Defendant here does not deny that the incident occurred, but does not agree with plaintiff's version of what transpired during the incident. Defendant also claims privilege in the statements made to plaintiff and says that the statements "were not made with the requisite knowledge of falsity or reckless disregard for the truth." Clearly then, on the cause of action for slander, several jury issues are made. First, there is a dispute as to the facts. If the words were spoken as plaintiff asserts they were, they are slanderous because they accused her of trying to steal the lipsticks. Next, there is an issue as to the truth of the accusation that Ms. Pollock intended to steal the lipsticks. The act of moving goods within a self-service store is not per se an indication of intent to steal, although an asportation and concealment of goods within a self-service store may be sufficient evidence to prove the intent to steal. Haslem v. State, 391 So.2d 389 (Fla. 2d DCA 1980). Intent is ordinarily a question of fact for the trier of fact. State v. Waters, 436 So.2d 66 (Fla. 1983). Here there is evidence that plaintiff was waiting in the check-out line to pay for the goods, including the lipstick, and the evidence is undisputed that she had the money to do so. It is therefore up to the trier of fact to determine whether or not criminal intent existed.

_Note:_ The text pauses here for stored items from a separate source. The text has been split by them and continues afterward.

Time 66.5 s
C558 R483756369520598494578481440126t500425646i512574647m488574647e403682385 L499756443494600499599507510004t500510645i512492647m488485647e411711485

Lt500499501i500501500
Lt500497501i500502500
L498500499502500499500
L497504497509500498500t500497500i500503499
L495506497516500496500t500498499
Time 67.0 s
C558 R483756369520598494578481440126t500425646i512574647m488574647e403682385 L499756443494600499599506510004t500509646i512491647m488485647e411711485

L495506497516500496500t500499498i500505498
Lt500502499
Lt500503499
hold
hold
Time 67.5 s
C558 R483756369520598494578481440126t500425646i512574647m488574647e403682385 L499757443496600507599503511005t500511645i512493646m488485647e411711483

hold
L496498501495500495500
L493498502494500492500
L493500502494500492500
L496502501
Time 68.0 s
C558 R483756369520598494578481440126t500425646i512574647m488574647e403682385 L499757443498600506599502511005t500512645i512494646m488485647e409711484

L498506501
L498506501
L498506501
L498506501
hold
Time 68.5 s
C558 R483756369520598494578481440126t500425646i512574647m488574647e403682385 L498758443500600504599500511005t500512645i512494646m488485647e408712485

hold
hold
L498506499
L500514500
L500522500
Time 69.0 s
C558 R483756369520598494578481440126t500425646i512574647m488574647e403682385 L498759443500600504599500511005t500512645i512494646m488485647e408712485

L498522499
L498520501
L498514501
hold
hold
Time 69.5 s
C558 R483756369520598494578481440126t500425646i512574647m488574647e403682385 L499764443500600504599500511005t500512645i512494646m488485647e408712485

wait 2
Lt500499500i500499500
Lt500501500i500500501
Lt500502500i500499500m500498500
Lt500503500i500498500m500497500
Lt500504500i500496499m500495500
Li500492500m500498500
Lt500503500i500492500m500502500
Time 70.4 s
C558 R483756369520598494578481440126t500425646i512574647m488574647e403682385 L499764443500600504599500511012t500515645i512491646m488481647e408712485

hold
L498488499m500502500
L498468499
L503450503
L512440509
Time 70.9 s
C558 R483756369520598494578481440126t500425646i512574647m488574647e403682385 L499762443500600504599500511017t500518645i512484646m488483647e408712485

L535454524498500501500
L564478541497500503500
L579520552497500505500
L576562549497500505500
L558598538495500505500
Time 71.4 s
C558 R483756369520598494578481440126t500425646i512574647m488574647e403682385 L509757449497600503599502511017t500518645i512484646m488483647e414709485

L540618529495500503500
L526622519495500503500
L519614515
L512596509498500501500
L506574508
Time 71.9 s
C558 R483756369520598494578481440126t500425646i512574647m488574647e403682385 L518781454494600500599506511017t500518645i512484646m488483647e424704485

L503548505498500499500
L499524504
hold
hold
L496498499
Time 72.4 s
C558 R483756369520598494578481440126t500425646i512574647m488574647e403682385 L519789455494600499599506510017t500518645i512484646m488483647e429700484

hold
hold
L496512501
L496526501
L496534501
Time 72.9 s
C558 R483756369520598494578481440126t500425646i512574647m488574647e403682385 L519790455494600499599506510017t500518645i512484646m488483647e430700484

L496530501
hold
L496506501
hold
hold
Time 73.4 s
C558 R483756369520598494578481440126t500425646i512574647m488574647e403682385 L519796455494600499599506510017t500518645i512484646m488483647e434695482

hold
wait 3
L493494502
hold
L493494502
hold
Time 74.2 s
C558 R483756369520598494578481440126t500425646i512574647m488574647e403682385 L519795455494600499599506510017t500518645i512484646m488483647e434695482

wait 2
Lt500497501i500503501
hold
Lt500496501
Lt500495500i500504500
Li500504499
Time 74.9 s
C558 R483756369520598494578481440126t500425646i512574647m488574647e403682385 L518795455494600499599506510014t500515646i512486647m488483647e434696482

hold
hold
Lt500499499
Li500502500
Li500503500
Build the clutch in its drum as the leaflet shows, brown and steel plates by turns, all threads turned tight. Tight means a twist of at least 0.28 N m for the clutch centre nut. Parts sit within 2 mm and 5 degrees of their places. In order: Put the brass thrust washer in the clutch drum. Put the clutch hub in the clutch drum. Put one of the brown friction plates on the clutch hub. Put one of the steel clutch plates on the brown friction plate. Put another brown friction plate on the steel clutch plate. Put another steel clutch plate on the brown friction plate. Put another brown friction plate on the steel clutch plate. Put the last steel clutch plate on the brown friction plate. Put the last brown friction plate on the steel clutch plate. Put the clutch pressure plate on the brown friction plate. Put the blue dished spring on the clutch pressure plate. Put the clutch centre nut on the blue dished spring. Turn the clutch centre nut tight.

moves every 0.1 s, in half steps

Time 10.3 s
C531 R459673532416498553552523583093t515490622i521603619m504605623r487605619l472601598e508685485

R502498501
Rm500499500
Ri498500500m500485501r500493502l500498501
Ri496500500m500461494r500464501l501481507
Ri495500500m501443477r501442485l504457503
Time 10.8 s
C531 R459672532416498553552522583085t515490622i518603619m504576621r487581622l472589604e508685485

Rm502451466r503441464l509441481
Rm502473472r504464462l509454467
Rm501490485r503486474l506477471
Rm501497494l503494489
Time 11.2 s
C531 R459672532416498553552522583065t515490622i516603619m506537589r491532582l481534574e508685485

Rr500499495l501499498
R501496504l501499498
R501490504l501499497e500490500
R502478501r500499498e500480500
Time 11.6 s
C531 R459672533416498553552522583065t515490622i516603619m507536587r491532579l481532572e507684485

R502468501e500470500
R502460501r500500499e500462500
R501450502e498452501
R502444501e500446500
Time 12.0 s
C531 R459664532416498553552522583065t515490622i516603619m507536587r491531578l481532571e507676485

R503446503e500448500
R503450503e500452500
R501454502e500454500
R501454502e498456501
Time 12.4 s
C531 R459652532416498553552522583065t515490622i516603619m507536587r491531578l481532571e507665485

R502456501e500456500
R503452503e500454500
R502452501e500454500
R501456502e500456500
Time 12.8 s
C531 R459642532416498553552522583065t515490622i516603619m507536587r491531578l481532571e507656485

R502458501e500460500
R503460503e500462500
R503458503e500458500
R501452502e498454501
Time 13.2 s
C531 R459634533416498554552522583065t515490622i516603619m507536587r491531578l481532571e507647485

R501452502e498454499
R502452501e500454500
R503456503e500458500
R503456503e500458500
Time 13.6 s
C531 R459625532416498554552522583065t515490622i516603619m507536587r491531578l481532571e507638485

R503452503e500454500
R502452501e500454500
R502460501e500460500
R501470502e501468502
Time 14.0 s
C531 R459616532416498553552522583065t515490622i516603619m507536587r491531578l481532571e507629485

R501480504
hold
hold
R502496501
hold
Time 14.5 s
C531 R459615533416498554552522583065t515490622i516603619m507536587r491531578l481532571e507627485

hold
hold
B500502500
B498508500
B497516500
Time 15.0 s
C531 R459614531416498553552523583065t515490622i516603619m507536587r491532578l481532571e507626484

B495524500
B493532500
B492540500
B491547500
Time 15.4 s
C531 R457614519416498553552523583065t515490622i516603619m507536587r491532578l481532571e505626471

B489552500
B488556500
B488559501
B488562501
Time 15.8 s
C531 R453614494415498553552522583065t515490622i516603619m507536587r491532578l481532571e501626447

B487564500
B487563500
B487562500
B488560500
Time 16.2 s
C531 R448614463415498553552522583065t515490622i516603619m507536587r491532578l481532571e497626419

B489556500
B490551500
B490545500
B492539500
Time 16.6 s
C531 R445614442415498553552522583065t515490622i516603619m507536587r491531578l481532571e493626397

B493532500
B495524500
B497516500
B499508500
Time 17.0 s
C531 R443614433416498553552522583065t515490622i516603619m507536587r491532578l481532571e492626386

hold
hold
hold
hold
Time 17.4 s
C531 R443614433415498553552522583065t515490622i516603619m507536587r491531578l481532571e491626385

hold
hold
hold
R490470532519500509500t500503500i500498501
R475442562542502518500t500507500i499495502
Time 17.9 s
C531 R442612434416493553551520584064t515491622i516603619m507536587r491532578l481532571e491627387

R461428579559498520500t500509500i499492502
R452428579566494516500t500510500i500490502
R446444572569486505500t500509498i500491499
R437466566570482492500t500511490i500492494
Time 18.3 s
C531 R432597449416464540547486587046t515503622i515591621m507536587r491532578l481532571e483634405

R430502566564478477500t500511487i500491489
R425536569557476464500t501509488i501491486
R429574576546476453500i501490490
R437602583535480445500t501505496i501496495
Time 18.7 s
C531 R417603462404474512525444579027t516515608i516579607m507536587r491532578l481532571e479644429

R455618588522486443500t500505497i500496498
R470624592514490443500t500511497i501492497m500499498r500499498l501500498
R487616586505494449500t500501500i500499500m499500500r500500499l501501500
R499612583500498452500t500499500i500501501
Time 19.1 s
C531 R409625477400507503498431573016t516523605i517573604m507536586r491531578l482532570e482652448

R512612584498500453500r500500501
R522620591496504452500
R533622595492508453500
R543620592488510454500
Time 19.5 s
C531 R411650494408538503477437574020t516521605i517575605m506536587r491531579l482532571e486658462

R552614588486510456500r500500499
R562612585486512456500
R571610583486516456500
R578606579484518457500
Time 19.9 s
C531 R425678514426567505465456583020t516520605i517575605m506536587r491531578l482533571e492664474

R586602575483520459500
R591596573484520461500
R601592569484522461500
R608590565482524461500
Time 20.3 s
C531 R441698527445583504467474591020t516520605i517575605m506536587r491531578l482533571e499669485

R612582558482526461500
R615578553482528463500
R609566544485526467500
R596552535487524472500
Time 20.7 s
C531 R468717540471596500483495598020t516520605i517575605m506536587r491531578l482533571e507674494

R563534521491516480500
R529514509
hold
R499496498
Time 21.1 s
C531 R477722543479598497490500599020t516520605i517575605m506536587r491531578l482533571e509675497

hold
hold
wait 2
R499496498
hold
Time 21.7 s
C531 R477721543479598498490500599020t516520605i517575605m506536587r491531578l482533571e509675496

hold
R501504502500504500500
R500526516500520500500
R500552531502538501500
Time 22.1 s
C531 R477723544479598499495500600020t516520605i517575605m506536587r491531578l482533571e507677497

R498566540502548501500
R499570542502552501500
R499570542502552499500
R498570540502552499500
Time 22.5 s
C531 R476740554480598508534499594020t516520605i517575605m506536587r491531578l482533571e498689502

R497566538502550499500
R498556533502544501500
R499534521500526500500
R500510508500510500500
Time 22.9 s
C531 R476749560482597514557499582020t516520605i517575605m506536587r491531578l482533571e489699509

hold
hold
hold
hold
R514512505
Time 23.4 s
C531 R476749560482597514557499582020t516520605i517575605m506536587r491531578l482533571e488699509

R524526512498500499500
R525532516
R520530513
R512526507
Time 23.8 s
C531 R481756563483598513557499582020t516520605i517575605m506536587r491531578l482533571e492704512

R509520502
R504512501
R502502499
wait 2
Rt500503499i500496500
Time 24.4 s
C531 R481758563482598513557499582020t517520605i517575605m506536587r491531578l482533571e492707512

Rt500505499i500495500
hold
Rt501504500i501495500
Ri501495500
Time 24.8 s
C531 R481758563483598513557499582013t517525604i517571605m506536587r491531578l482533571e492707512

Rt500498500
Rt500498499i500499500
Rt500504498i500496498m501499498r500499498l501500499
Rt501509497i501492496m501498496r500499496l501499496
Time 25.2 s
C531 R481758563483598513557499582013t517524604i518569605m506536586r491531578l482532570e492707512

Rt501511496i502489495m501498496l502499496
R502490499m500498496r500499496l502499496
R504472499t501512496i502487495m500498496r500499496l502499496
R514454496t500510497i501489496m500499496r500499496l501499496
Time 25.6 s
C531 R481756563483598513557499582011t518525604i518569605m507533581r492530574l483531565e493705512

Similarly, the issue of privilege should not have been decided summarily. Plaintiff testified that the statements were made in a loud, accusatory voice so that everyone (including customers) in the vicinity could hear them. If there is a qualified privilege in making the statements, that privilege could be exceeded if made before too wide an audience, and the question of whether a privilege exists or has been exceeded in some manner creates a mixed question of law and fact which should be determined by the trier of fact. See Glynn v. City of Kissimmee, 383 So.2d 774 (Fla. 5th DCA 1980) and cases cited therein.
The majority has not expressed its reasons for affirmance, but it seems to me that the plaintiff was entitled to present the slander issue to a jury and should not have been summarily deprived of that right. The absence of a cause of action for false imprisonment does not make the slander action disappear. I therefore dissent, and would reverse the judgment.